Wednesday 5 September 2012

Instagramation Part 3


Whatsup Bloggers?




So I had an epiphany. An Instagram epiphany. An Instiphany, if you will.
YES we use visual media as a way of constructing ourselves, as a way of constructing a representation of ourselves, in the minds of our "perceivers". But what if our photos are saying something we don't want them to say?

Today, I was looking through my sister's Instagram, and through my best friend's Instagram, two people that I have known pretty much my whole life. And I realised that this is something which we haven't really touched on in group research. I realised this limitation.

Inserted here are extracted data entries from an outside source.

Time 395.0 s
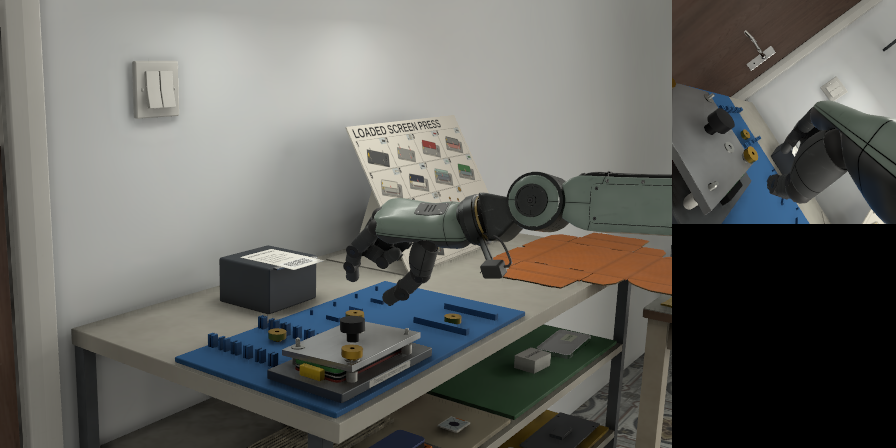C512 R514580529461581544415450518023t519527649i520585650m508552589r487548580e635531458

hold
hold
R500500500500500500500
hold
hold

 My best friend was posting pictures of her trip to Hawaii earlier this year, and a lot of the photos were the very abstract-deep-and-meaningful-picture-of-a-cocktail-by-the-Waikiki-surf kind of thing. I know why she was posting those photos, because they were a representation of her deepest passion: to travel. Preferably to places that have a little ocean :P. But the comments that followed didn't mimick her intentions... in particular, a photo of her in a glamorous rooftop hotel pool had people tagging her as "rich rich b*tch" and "If only my dad could afford to send me to those places".... All meant as jokes, of course, but not the image she wanted to portray.

It's all well and good to want to communicate your own, constructed self-identity over the web. But the limitation of visual media is a lack of words. A lack of explanation. Isn't that crucial to constructing an image?

What if we're all just getting the wrong idea?